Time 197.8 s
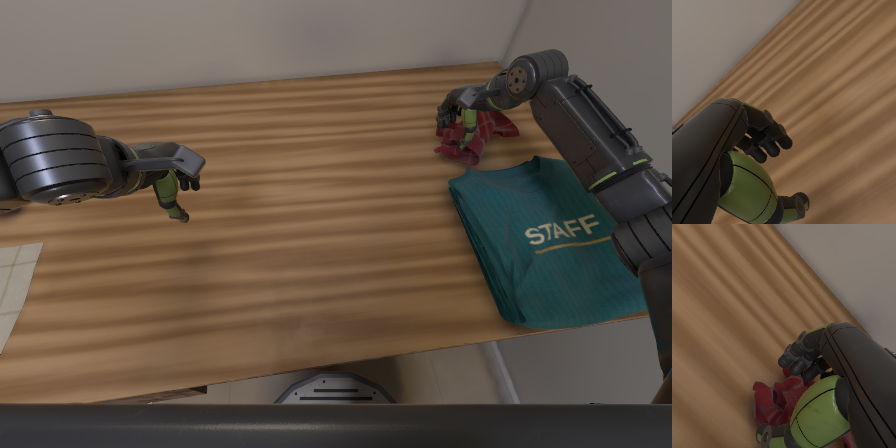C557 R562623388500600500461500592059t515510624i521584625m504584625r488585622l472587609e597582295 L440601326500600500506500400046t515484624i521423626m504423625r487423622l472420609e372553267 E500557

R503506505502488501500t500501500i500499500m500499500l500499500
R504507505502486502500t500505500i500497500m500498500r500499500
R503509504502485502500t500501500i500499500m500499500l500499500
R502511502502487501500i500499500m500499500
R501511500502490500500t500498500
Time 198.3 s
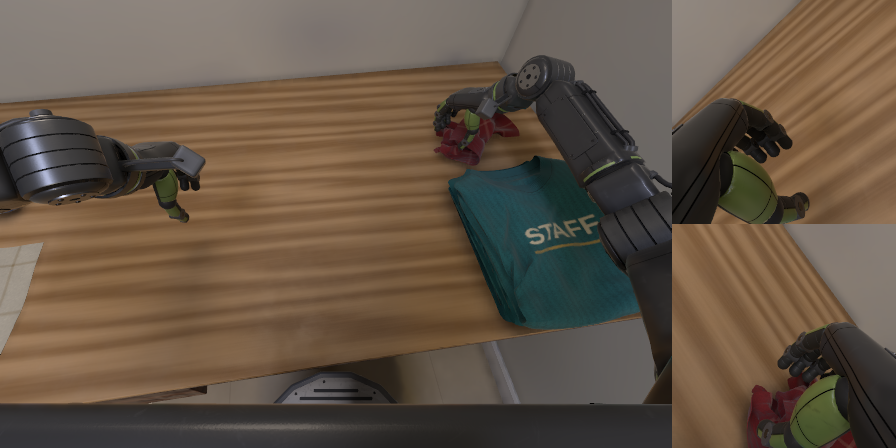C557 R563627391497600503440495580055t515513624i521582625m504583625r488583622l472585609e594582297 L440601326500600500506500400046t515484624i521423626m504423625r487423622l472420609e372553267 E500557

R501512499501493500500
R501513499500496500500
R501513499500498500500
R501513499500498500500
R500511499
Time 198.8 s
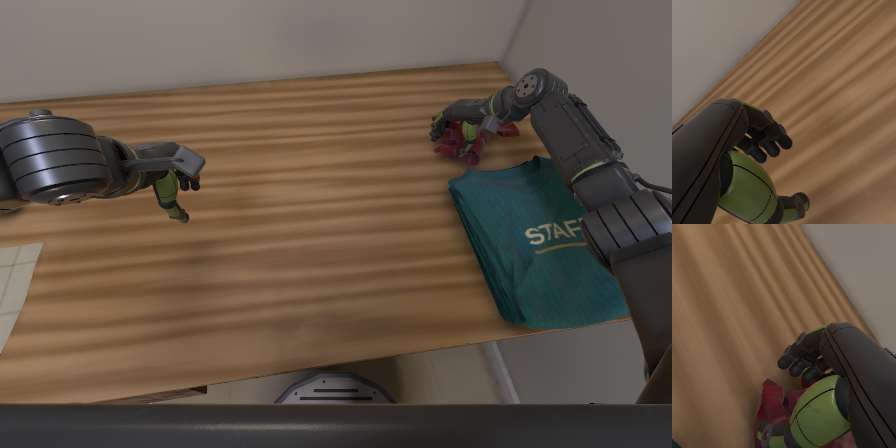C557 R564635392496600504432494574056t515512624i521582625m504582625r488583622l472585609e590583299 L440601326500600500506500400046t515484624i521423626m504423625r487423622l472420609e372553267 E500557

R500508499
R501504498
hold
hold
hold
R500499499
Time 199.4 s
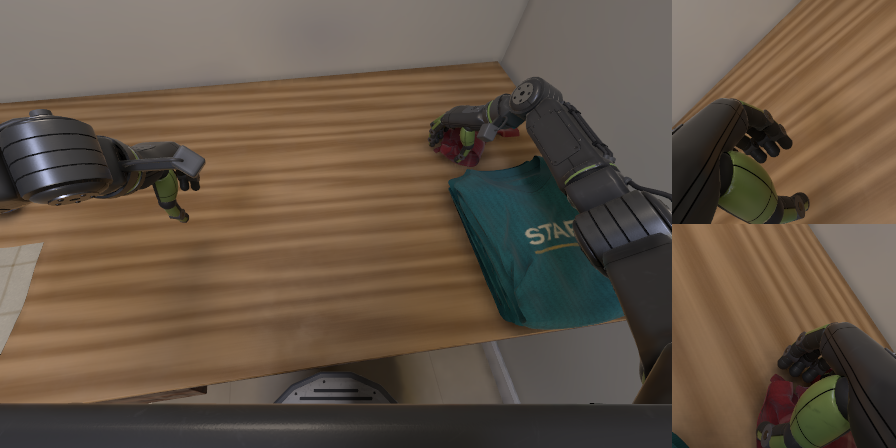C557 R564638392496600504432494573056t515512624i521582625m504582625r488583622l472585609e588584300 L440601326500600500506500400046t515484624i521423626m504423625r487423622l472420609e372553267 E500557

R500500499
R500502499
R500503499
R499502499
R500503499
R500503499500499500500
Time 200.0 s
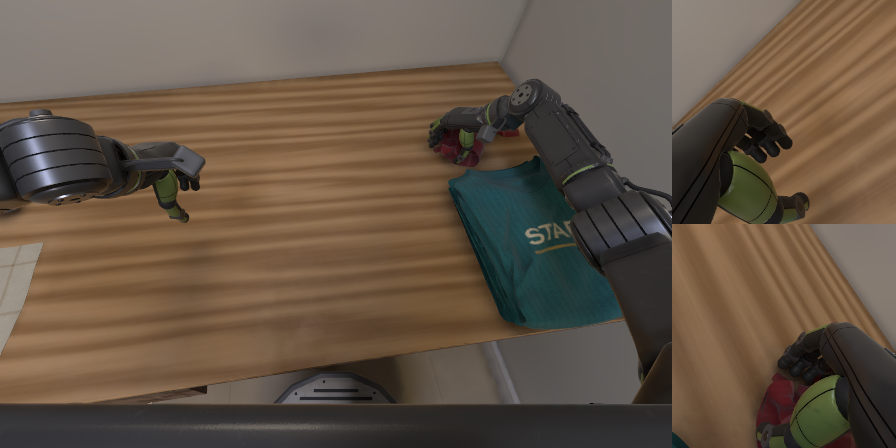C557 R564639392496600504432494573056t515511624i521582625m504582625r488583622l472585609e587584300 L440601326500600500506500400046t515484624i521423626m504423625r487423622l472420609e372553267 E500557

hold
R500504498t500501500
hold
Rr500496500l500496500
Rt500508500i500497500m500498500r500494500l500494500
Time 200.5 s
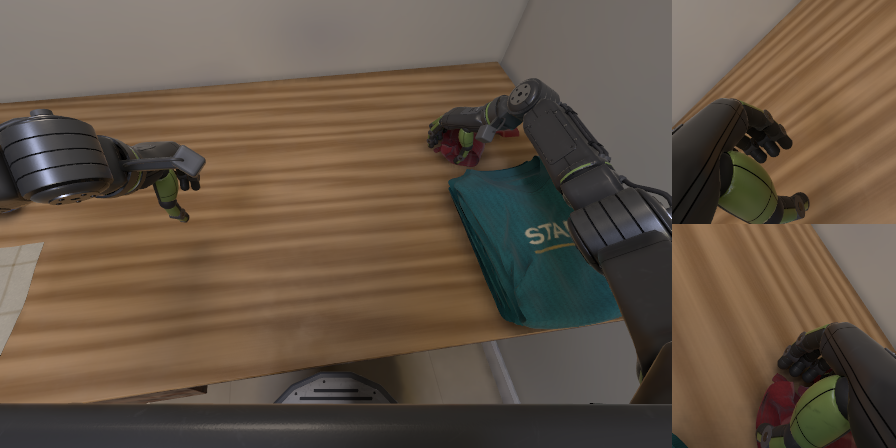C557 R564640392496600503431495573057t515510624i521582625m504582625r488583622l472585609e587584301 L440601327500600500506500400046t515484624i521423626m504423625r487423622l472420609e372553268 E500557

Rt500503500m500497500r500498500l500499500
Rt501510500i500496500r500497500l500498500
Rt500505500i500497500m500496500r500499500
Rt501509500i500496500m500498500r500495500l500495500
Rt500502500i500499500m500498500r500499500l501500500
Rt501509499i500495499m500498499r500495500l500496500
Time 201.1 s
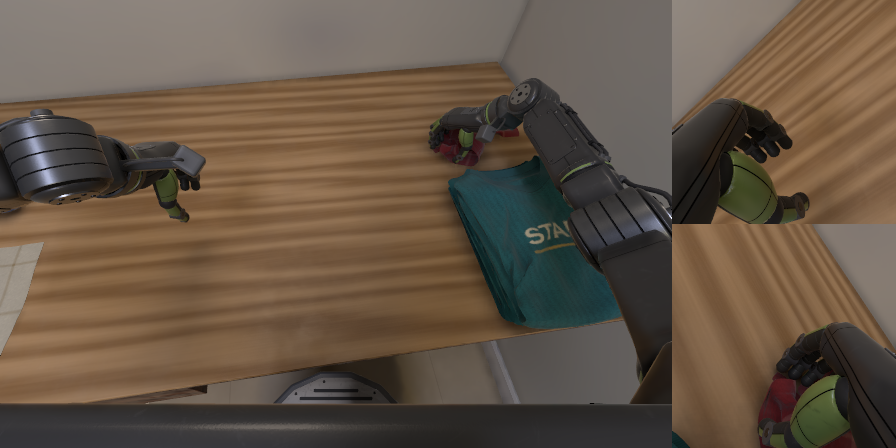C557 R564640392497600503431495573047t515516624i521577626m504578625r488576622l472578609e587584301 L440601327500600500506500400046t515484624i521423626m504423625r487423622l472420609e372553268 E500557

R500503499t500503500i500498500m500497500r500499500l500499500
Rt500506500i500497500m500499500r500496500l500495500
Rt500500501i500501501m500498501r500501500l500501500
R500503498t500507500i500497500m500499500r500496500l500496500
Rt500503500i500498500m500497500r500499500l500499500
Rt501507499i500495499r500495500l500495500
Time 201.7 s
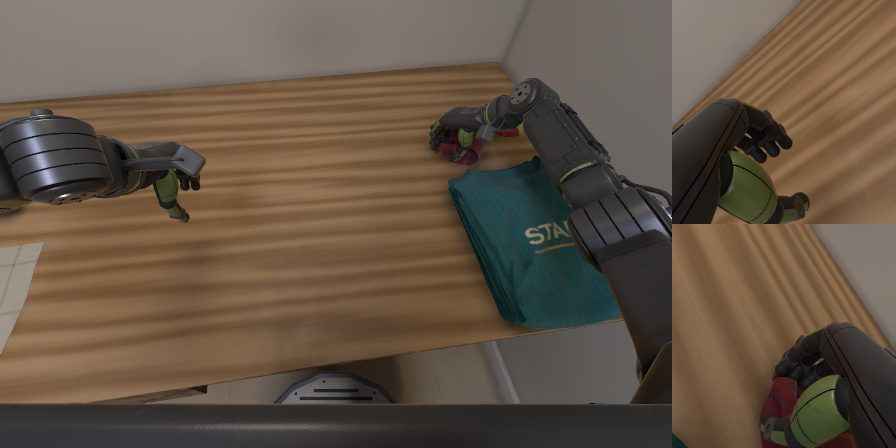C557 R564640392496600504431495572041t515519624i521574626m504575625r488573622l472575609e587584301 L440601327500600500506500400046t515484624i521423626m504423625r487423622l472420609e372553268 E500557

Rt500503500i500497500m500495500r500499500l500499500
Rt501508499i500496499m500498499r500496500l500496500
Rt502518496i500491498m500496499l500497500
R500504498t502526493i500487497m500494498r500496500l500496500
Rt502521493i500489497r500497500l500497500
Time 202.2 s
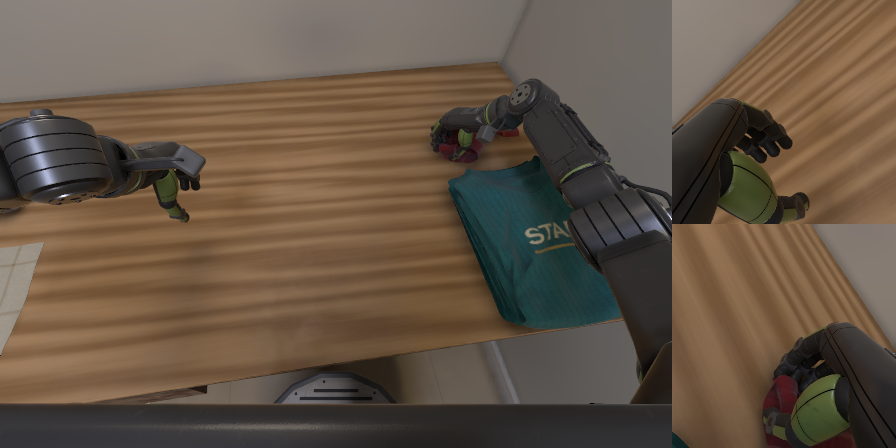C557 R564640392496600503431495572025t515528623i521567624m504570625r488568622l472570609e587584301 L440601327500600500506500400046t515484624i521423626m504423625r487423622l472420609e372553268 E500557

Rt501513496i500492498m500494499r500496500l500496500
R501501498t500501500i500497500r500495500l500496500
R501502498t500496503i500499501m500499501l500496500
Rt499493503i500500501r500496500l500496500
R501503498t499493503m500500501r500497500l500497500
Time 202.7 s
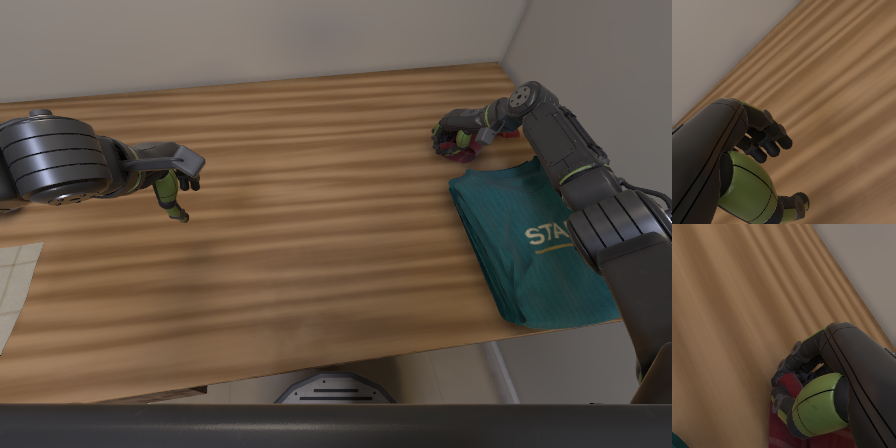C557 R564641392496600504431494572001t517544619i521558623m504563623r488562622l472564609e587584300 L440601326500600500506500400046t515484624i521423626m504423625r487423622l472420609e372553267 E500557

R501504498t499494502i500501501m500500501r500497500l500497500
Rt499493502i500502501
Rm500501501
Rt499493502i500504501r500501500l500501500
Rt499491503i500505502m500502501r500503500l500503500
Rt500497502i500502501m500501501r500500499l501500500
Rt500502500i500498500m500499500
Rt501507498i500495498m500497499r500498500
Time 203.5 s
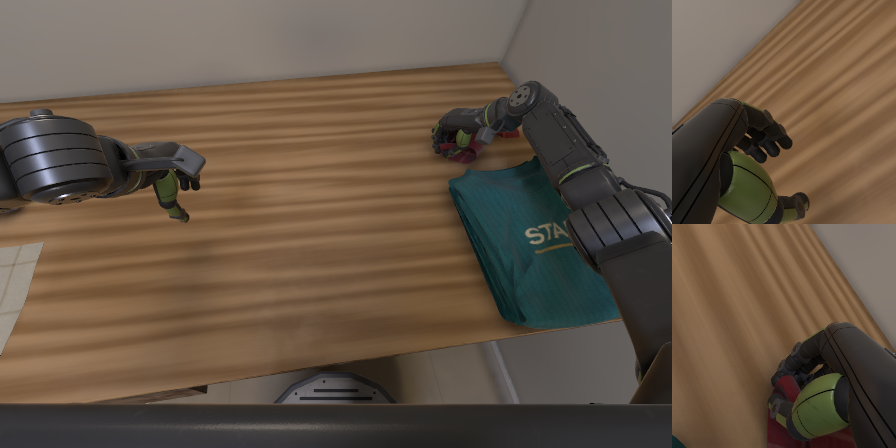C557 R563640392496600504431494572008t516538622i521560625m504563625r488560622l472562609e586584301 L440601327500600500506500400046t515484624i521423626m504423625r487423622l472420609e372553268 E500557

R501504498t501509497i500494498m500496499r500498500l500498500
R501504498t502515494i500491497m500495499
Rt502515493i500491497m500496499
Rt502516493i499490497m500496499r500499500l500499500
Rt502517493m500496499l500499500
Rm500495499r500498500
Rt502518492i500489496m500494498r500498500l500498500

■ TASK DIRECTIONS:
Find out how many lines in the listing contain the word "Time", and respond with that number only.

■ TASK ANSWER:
11